This is a simple correctness issue.

These methods are called from a few places, but there is a reason for each call, and at least the callAs() and doPrivileged() calls are NOT for using the removed SecurityManager functionality.

callAs() is NOT scheduled to be removed, and this new method was specifically added to Java to avoid the SecurityManager dependecy of doAs() , so not calling it simply breaks any code depending on the java security framework for handling users, including Kerberos/SPENGO support in Jetty.

Gating callAs() behind some arbitray parameter is a glaringly obvious copy-paste bug.

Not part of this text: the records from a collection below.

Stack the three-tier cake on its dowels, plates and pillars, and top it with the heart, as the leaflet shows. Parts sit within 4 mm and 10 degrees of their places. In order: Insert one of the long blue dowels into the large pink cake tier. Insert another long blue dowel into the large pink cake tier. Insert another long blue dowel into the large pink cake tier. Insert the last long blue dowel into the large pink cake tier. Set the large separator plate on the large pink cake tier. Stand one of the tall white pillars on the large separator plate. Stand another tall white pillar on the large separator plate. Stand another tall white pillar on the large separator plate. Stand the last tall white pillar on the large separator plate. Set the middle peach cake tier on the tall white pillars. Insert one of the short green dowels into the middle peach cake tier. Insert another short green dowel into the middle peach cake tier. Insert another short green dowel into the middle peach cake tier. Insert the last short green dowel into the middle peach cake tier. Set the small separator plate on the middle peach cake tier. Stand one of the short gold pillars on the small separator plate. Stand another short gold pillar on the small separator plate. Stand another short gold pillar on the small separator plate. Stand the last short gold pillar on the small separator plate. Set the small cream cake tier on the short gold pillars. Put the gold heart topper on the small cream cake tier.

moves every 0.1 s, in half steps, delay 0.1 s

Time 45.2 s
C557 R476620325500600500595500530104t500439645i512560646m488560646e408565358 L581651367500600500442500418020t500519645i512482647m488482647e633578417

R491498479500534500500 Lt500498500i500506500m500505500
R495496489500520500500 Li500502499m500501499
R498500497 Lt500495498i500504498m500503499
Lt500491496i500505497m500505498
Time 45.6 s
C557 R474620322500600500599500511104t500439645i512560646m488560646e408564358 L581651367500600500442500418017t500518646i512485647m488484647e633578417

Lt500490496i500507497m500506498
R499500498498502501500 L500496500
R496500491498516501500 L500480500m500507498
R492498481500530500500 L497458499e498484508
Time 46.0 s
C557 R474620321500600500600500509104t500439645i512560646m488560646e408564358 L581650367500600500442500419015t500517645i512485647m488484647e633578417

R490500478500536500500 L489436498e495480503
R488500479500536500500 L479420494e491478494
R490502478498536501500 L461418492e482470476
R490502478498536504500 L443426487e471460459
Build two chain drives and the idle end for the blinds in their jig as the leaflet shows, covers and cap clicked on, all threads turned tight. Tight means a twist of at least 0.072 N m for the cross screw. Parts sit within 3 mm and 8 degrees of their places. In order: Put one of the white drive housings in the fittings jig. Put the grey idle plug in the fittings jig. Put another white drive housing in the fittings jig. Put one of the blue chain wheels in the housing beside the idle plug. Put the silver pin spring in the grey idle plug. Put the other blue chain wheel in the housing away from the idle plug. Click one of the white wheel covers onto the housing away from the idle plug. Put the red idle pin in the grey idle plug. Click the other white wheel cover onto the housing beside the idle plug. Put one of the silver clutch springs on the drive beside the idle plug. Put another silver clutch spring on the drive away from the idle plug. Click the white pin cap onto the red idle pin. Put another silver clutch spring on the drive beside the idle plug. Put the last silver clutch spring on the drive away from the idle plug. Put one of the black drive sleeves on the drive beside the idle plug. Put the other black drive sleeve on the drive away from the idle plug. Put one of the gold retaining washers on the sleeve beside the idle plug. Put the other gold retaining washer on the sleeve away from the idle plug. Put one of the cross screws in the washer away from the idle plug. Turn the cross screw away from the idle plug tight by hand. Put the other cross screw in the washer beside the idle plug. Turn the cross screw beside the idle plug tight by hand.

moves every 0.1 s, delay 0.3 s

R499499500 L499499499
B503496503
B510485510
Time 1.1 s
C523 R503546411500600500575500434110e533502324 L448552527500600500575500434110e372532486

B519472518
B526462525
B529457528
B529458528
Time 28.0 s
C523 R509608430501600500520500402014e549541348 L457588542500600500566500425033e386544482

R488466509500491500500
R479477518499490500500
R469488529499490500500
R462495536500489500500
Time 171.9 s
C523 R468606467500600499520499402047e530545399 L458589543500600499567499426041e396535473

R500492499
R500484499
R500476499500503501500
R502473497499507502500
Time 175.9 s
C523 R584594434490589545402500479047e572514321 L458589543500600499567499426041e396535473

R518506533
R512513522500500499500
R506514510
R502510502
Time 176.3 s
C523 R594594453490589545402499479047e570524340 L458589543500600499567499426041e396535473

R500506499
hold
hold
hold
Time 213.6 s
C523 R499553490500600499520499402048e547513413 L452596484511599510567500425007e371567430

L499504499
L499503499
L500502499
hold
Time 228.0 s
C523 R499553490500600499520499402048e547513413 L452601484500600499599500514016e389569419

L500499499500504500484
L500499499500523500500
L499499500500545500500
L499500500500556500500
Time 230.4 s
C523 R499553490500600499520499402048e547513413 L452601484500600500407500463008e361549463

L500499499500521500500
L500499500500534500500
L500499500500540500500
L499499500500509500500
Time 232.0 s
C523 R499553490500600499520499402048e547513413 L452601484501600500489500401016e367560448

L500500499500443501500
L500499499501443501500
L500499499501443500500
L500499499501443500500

doPrivileged() is used in one place to avoid a resources leak in the code.
If the application pulling iun Jetty re-enables securityManager, and Jetty eliminates the doPrivilieged() call, Jetty will leak resources (at least I expect that re-enabling securityManager re-enables the resource leak that adding the call was originally meant to fix).

doPriviliged() is a but more subtle bug, because in this case Jetty was never using it for SecurityManager related functionality, but for avoiding leaks via Classloaders when forking Threads.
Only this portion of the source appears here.